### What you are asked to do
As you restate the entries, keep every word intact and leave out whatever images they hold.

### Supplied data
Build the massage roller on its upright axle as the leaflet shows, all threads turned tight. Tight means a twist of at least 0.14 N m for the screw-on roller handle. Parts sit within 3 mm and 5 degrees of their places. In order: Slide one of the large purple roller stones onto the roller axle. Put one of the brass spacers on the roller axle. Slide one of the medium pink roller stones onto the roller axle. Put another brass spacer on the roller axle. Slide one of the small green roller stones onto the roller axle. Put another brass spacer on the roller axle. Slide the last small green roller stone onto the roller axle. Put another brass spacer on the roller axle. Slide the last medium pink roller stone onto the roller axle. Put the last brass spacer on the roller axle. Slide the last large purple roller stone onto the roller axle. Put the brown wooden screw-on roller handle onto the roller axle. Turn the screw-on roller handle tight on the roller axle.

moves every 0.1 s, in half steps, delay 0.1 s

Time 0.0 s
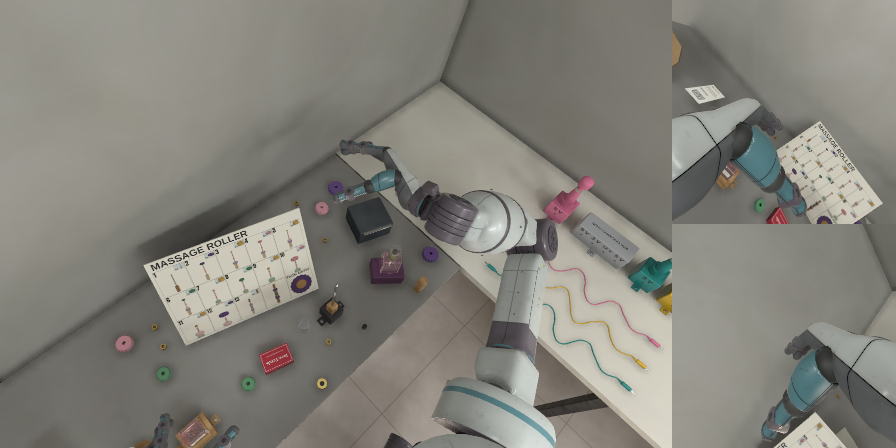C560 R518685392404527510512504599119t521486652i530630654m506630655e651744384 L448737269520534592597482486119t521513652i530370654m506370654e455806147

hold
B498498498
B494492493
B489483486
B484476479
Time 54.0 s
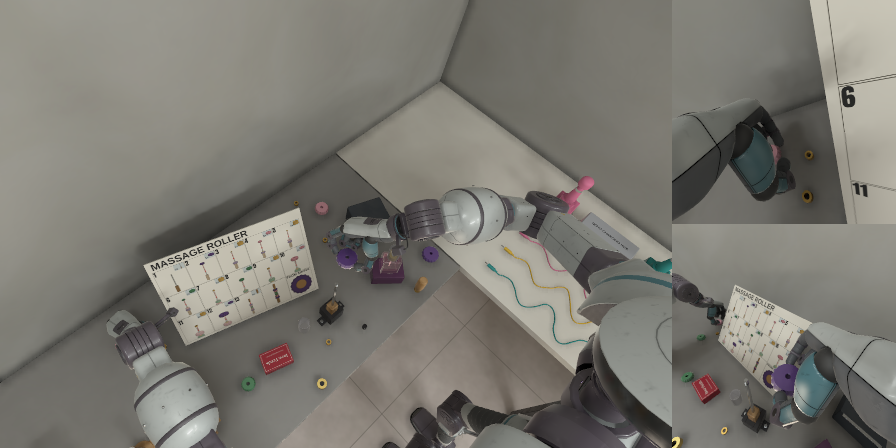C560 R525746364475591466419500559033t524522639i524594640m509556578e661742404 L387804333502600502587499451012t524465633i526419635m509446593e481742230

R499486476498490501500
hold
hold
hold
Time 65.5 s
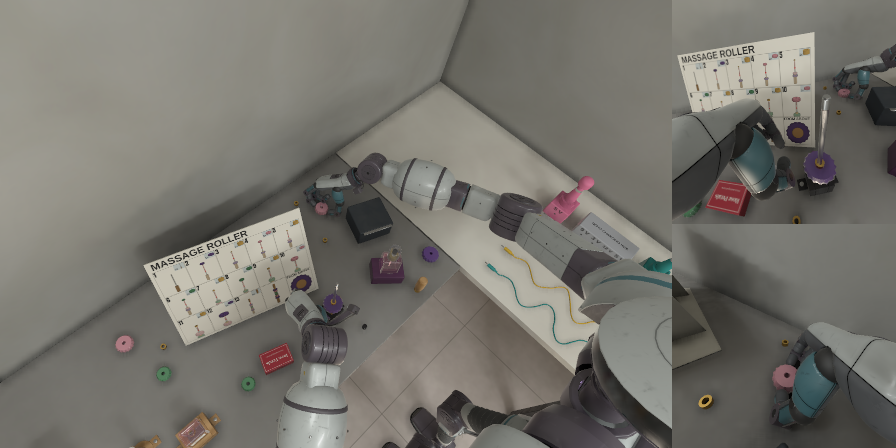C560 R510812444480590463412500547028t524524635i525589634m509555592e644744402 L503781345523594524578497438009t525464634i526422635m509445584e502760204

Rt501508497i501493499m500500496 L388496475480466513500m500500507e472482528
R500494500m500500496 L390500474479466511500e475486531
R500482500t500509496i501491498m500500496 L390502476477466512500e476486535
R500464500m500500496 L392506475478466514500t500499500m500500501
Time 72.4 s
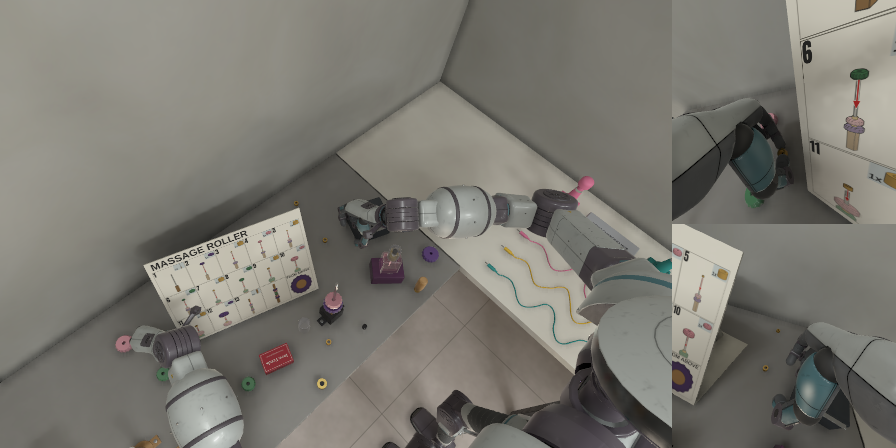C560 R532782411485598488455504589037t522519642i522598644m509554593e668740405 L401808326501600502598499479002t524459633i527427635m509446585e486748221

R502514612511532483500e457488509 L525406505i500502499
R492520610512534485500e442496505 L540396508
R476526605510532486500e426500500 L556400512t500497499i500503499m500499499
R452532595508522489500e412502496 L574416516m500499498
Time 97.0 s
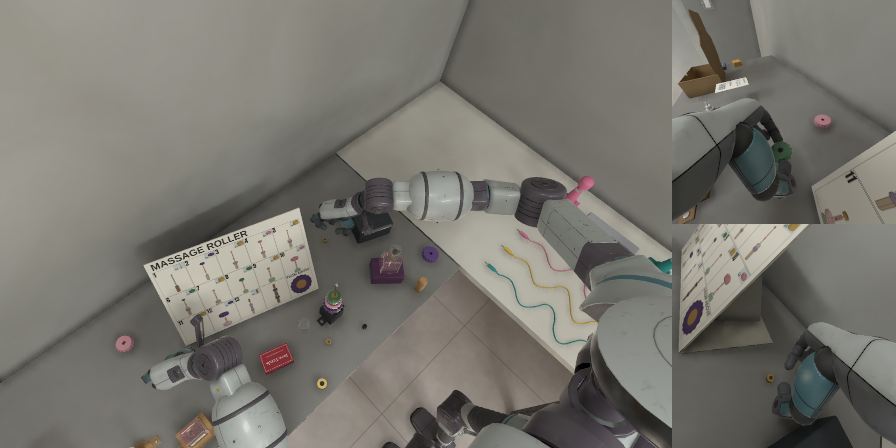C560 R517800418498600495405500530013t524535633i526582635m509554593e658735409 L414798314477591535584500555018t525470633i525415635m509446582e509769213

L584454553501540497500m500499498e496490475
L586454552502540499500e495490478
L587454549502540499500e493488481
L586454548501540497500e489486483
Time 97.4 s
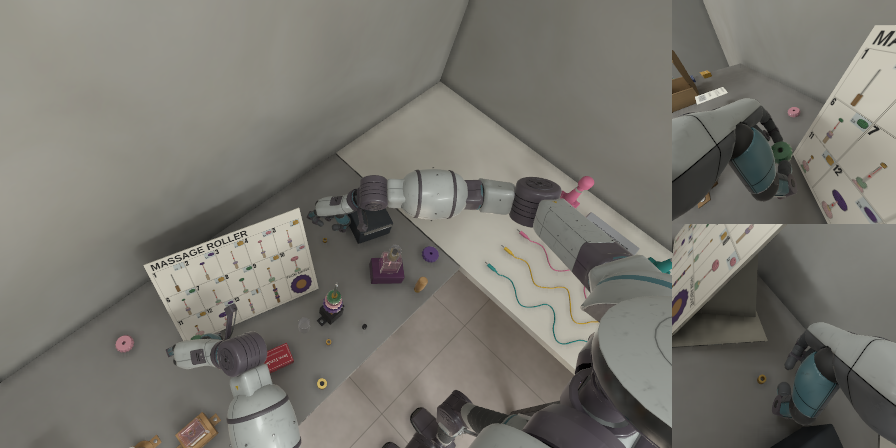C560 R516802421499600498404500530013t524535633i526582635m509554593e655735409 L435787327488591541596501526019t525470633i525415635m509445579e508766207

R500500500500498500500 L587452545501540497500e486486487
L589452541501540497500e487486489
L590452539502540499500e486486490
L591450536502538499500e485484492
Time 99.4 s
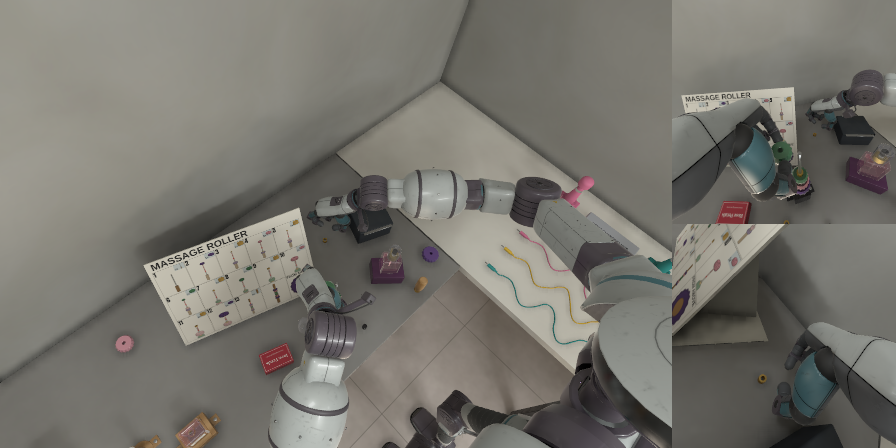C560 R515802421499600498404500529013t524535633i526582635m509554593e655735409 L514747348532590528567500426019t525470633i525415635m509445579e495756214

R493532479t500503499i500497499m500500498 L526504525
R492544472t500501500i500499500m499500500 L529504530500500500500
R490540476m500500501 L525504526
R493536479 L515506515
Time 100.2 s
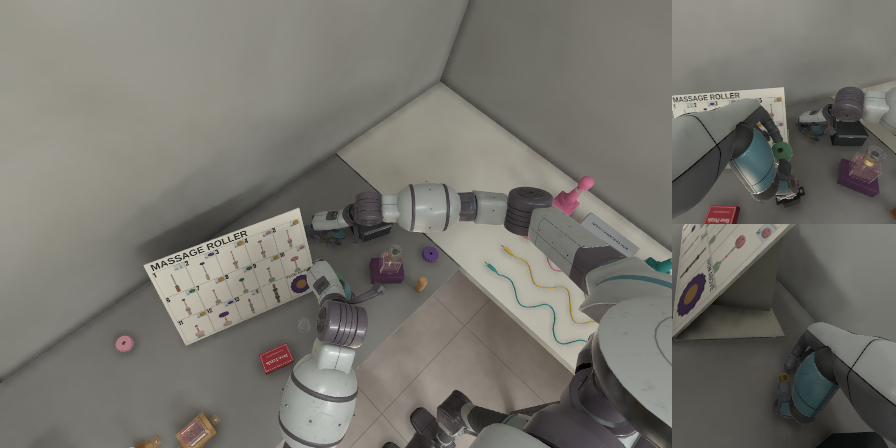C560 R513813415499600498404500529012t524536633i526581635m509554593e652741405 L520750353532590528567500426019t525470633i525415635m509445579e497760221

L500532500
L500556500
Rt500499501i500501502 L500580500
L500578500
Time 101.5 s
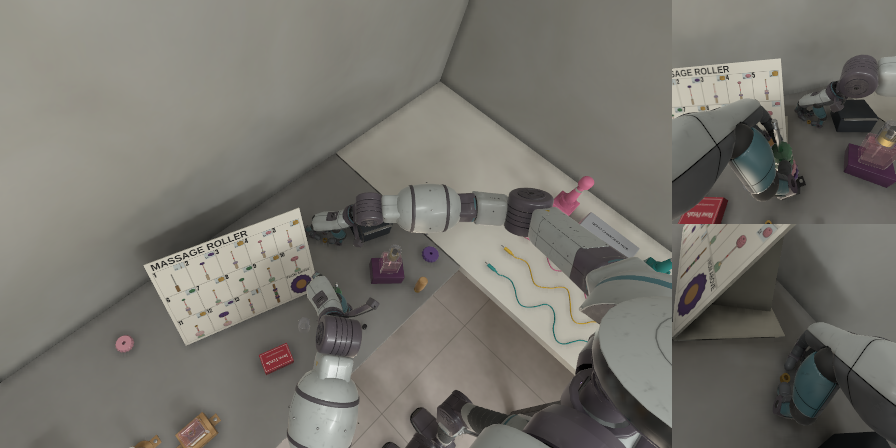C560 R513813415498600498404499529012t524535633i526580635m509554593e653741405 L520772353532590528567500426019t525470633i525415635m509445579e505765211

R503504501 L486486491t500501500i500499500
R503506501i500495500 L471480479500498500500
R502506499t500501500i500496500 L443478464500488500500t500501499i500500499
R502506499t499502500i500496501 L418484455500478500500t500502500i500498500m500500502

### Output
Build the massage roller on its upright axle as the leaflet shows, all threads turned tight. Tight means a twist of at least 0.14 N m for the screw-on roller handle. Parts sit within 3 mm and 5 degrees of their places. In order: Slide one of the large purple roller stones onto the roller axle. Put one of the brass spacers on the roller axle. Slide one of the medium pink roller stones onto the roller axle. Put another brass spacer on the roller axle. Slide one of the small green roller stones onto the roller axle. Put another brass spacer on the roller axle. Slide the last small green roller stone onto the roller axle. Put another brass spacer on the roller axle. Slide the last medium pink roller stone onto the roller axle. Put the last brass spacer on the roller axle. Slide the last large purple roller stone onto the roller axle. Put the brown wooden screw-on roller handle onto the roller axle. Turn the screw-on roller handle tight on the roller axle.

moves every 0.1 s, in half steps, delay 0.1 s

Time 0.0 s
C560 R518685392404527510512504599119t521486652i530630654m506630655e651744384 L448737269520534592597482486119t521513652i530370654m506370654e455806147

hold
B498498498
B494492493
B489483486
B484476479
Time 54.0 s
C560 R525746364475591466419500559033t524522639i524594640m509556578e661742404 L387804333502600502587499451012t524465633i526419635m509446593e481742230

R499486476498490501500
hold
hold
hold
Time 65.5 s
C560 R510812444480590463412500547028t524524635i525589634m509555592e644744402 L503781345523594524578497438009t525464634i526422635m509445584e502760204

Rt501508497i501493499m500500496 L388496475480466513500m500500507e472482528
R500494500m500500496 L390500474479466511500e475486531
R500482500t500509496i501491498m500500496 L390502476477466512500e476486535
R500464500m500500496 L392506475478466514500t500499500m500500501
Time 72.4 s
C560 R532782411485598488455504589037t522519642i522598644m509554593e668740405 L401808326501600502598499479002t524459633i527427635m509446585e486748221

R502514612511532483500e457488509 L525406505i500502499
R492520610512534485500e442496505 L540396508
R476526605510532486500e426500500 L556400512t500497499i500503499m500499499
R452532595508522489500e412502496 L574416516m500499498
Time 97.0 s
C560 R517800418498600495405500530013t524535633i526582635m509554593e658735409 L414798314477591535584500555018t525470633i525415635m509446582e509769213

L584454553501540497500m500499498e496490475
L586454552502540499500e495490478
L587454549502540499500e493488481
L586454548501540497500e489486483
Time 97.4 s
C560 R516802421499600498404500530013t524535633i526582635m509554593e655735409 L435787327488591541596501526019t525470633i525415635m509445579e508766207

R500500500500498500500 L587452545501540497500e486486487
L589452541501540497500e487486489
L590452539502540499500e486486490
L591450536502538499500e485484492
Time 99.4 s
C560 R515802421499600498404500529013t524535633i526582635m509554593e655735409 L514747348532590528567500426019t525470633i525415635m509445579e495756214

R493532479t500503499i500497499m500500498 L526504525
R492544472t500501500i500499500m499500500 L529504530500500500500
R490540476m500500501 L525504526
R493536479 L515506515
Time 100.2 s
C560 R513813415499600498404500529012t524536633i526581635m509554593e652741405 L520750353532590528567500426019t525470633i525415635m509445579e497760221

L500532500
L500556500
Rt500499501i500501502 L500580500
L500578500
Time 101.5 s
C560 R513813415498600498404499529012t524535633i526580635m509554593e653741405 L520772353532590528567500426019t525470633i525415635m509445579e505765211

R503504501 L486486491t500501500i500499500
R503506501i500495500 L471480479500498500500
R502506499t500501500i500496500 L443478464500488500500t500501499i500500499
R502506499t499502500i500496501 L418484455500478500500t500502500i500498500m500500502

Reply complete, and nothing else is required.